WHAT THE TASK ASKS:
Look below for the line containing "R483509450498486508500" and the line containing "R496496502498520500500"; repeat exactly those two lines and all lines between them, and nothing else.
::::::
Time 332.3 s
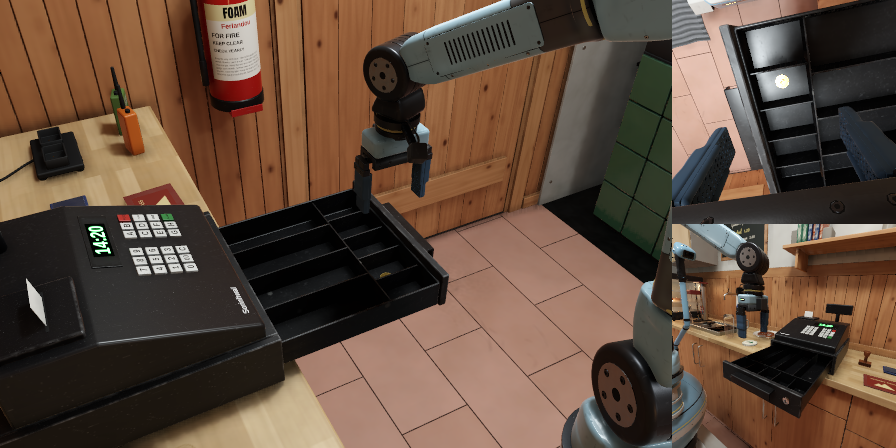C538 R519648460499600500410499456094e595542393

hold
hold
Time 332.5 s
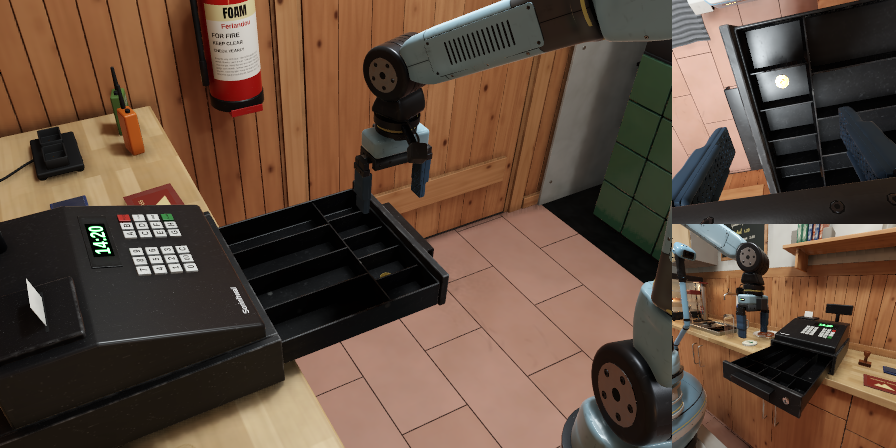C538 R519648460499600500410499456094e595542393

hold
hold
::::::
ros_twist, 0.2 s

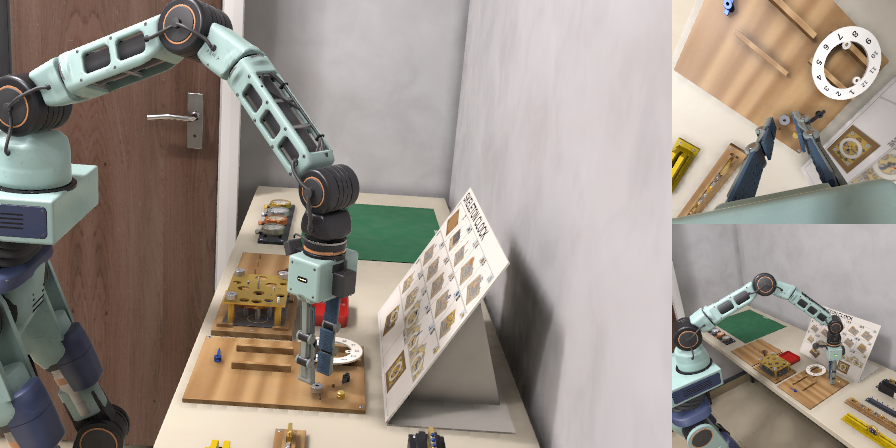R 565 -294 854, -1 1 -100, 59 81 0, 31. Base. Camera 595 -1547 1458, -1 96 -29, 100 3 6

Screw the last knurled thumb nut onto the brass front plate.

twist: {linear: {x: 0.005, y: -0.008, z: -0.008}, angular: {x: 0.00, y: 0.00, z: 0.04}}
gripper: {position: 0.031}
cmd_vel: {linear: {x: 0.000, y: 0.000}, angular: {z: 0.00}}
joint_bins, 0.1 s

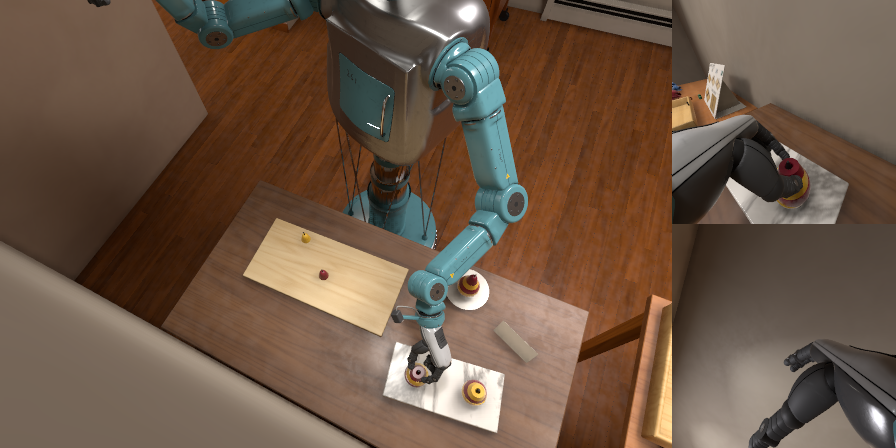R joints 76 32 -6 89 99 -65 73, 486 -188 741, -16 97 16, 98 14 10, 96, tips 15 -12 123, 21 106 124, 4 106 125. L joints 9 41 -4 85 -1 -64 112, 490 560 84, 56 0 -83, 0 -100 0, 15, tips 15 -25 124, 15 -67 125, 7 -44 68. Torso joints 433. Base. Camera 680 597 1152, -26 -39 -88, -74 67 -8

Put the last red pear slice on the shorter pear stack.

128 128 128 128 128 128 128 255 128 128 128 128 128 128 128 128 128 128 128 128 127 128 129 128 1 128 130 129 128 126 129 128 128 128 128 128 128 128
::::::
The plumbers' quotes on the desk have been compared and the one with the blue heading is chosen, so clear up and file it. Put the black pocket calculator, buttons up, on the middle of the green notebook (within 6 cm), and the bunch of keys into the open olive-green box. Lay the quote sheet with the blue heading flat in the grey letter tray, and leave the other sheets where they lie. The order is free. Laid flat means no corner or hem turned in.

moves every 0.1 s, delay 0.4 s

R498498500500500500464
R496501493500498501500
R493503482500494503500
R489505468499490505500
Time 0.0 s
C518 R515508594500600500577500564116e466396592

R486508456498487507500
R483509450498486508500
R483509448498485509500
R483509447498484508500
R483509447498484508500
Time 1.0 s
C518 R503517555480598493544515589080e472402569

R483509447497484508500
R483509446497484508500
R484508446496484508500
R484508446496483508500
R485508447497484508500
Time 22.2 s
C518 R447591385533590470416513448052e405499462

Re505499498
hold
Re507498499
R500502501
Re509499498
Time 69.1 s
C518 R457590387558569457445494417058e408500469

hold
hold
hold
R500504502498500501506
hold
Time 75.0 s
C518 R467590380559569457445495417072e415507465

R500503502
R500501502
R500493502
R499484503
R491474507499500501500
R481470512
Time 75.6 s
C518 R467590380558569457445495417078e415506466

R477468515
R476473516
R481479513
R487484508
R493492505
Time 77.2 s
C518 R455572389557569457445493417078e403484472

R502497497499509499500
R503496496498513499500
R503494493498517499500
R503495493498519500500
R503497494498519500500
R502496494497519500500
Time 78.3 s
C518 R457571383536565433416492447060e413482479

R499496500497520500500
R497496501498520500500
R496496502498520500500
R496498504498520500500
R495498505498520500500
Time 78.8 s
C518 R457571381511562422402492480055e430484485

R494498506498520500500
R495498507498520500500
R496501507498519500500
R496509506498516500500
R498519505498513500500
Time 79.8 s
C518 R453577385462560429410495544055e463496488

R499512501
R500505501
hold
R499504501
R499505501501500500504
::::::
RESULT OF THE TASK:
R483509450498486508500
R483509448498485509500
R483509447498484508500
R483509447498484508500
Time 1.0 s
C518 R503517555480598493544515589080e472402569

R483509447497484508500
R483509446497484508500
R484508446496484508500
R484508446496483508500
R485508447497484508500
Time 22.2 s
C518 R447591385533590470416513448052e405499462

Re505499498
hold
Re507498499
R500502501
Re509499498
Time 69.1 s
C518 R457590387558569457445494417058e408500469

hold
hold
hold
R500504502498500501506
hold
Time 75.0 s
C518 R467590380559569457445495417072e415507465

R500503502
R500501502
R500493502
R499484503
R491474507499500501500
R481470512
Time 75.6 s
C518 R467590380558569457445495417078e415506466

R477468515
R476473516
R481479513
R487484508
R493492505
Time 77.2 s
C518 R455572389557569457445493417078e403484472

R502497497499509499500
R503496496498513499500
R503494493498517499500
R503495493498519500500
R503497494498519500500
R502496494497519500500
Time 78.3 s
C518 R457571383536565433416492447060e413482479

R499496500497520500500
R497496501498520500500
R496496502498520500500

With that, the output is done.